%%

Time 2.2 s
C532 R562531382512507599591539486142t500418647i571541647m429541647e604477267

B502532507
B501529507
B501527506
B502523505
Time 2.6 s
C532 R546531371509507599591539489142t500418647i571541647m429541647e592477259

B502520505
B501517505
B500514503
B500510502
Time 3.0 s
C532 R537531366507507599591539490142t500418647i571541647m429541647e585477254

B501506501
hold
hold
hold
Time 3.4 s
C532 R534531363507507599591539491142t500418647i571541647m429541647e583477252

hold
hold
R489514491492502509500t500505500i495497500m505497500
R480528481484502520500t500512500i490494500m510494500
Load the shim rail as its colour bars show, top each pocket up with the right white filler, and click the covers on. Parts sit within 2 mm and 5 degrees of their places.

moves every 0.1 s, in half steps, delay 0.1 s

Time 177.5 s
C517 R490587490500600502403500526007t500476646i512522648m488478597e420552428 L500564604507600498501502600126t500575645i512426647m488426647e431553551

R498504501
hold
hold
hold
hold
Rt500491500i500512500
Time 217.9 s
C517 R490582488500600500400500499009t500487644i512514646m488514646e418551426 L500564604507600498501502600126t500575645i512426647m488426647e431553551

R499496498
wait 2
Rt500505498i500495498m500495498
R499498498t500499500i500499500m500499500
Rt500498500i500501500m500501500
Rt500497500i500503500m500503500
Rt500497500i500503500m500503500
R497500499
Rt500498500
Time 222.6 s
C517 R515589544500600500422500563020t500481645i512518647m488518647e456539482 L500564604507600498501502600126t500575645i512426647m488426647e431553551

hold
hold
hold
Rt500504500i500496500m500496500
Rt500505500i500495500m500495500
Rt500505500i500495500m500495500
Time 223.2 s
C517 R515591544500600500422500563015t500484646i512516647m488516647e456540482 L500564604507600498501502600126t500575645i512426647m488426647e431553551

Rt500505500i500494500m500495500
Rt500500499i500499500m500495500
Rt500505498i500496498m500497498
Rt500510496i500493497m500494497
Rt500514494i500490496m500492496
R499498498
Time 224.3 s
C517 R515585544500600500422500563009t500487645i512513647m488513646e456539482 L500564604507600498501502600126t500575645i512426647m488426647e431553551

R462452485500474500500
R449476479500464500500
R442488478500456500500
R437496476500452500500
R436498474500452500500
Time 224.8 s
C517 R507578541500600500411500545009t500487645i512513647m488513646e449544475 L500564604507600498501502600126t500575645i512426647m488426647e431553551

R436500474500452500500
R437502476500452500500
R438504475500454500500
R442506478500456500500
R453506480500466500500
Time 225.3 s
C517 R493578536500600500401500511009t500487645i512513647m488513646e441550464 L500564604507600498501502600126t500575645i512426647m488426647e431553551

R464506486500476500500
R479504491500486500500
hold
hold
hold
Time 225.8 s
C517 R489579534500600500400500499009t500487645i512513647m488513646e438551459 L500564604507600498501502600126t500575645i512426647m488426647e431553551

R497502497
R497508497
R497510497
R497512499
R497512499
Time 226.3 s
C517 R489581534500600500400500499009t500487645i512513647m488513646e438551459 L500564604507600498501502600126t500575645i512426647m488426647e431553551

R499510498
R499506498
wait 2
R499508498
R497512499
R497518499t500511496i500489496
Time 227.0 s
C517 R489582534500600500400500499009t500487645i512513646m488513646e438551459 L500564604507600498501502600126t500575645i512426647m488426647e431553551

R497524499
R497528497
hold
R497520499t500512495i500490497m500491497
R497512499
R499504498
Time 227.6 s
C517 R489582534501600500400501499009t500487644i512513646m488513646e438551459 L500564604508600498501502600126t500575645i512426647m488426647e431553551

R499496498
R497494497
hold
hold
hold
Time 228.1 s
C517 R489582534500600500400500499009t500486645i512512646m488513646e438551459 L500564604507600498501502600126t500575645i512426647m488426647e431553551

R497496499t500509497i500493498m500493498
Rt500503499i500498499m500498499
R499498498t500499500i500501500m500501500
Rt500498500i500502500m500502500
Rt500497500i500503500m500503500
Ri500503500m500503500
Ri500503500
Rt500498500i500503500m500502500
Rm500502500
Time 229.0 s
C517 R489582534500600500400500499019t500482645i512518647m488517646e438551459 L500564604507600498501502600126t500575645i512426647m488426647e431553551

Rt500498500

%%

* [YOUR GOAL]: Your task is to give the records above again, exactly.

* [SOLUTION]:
Time 2.2 s
C532 R562531382512507599591539486142t500418647i571541647m429541647e604477267

B502532507
B501529507
B501527506
B502523505
Time 2.6 s
C532 R546531371509507599591539489142t500418647i571541647m429541647e592477259

B502520505
B501517505
B500514503
B500510502
Time 3.0 s
C532 R537531366507507599591539490142t500418647i571541647m429541647e585477254

B501506501
hold
hold
hold
Time 3.4 s
C532 R534531363507507599591539491142t500418647i571541647m429541647e583477252

hold
hold
R489514491492502509500t500505500i495497500m505497500
R480528481484502520500t500512500i490494500m510494500
Load the shim rail as its colour bars show, top each pocket up with the right white filler, and click the covers on. Parts sit within 2 mm and 5 degrees of their places.

moves every 0.1 s, in half steps, delay 0.1 s

Time 177.5 s
C517 R490587490500600502403500526007t500476646i512522648m488478597e420552428 L500564604507600498501502600126t500575645i512426647m488426647e431553551

R498504501
hold
hold
hold
hold
Rt500491500i500512500
Time 217.9 s
C517 R490582488500600500400500499009t500487644i512514646m488514646e418551426 L500564604507600498501502600126t500575645i512426647m488426647e431553551

R499496498
wait 2
Rt500505498i500495498m500495498
R499498498t500499500i500499500m500499500
Rt500498500i500501500m500501500
Rt500497500i500503500m500503500
Rt500497500i500503500m500503500
R497500499
Rt500498500
Time 222.6 s
C517 R515589544500600500422500563020t500481645i512518647m488518647e456539482 L500564604507600498501502600126t500575645i512426647m488426647e431553551

hold
hold
hold
Rt500504500i500496500m500496500
Rt500505500i500495500m500495500
Rt500505500i500495500m500495500
Time 223.2 s
C517 R515591544500600500422500563015t500484646i512516647m488516647e456540482 L500564604507600498501502600126t500575645i512426647m488426647e431553551

Rt500505500i500494500m500495500
Rt500500499i500499500m500495500
Rt500505498i500496498m500497498
Rt500510496i500493497m500494497
Rt500514494i500490496m500492496
R499498498
Time 224.3 s
C517 R515585544500600500422500563009t500487645i512513647m488513646e456539482 L500564604507600498501502600126t500575645i512426647m488426647e431553551

R462452485500474500500
R449476479500464500500
R442488478500456500500
R437496476500452500500
R436498474500452500500
Time 224.8 s
C517 R507578541500600500411500545009t500487645i512513647m488513646e449544475 L500564604507600498501502600126t500575645i512426647m488426647e431553551

R436500474500452500500
R437502476500452500500
R438504475500454500500
R442506478500456500500
R453506480500466500500
Time 225.3 s
C517 R493578536500600500401500511009t500487645i512513647m488513646e441550464 L500564604507600498501502600126t500575645i512426647m488426647e431553551

R464506486500476500500
R479504491500486500500
hold
hold
hold
Time 225.8 s
C517 R489579534500600500400500499009t500487645i512513647m488513646e438551459 L500564604507600498501502600126t500575645i512426647m488426647e431553551

R497502497
R497508497
R497510497
R497512499
R497512499
Time 226.3 s
C517 R489581534500600500400500499009t500487645i512513647m488513646e438551459 L500564604507600498501502600126t500575645i512426647m488426647e431553551

R499510498
R499506498
wait 2
R499508498
R497512499
R497518499t500511496i500489496
Time 227.0 s
C517 R489582534500600500400500499009t500487645i512513646m488513646e438551459 L500564604507600498501502600126t500575645i512426647m488426647e431553551

R497524499
R497528497
hold
R497520499t500512495i500490497m500491497
R497512499
R499504498
Time 227.6 s
C517 R489582534501600500400501499009t500487644i512513646m488513646e438551459 L500564604508600498501502600126t500575645i512426647m488426647e431553551

R499496498
R497494497
hold
hold
hold
Time 228.1 s
C517 R489582534500600500400500499009t500486645i512512646m488513646e438551459 L500564604507600498501502600126t500575645i512426647m488426647e431553551

R497496499t500509497i500493498m500493498
Rt500503499i500498499m500498499
R499498498t500499500i500501500m500501500
Rt500498500i500502500m500502500
Rt500497500i500503500m500503500
Ri500503500m500503500
Ri500503500
Rt500498500i500503500m500502500
Rm500502500
Time 229.0 s
C517 R489582534500600500400500499019t500482645i512518647m488517646e438551459 L500564604507600498501502600126t500575645i512426647m488426647e431553551

Rt500498500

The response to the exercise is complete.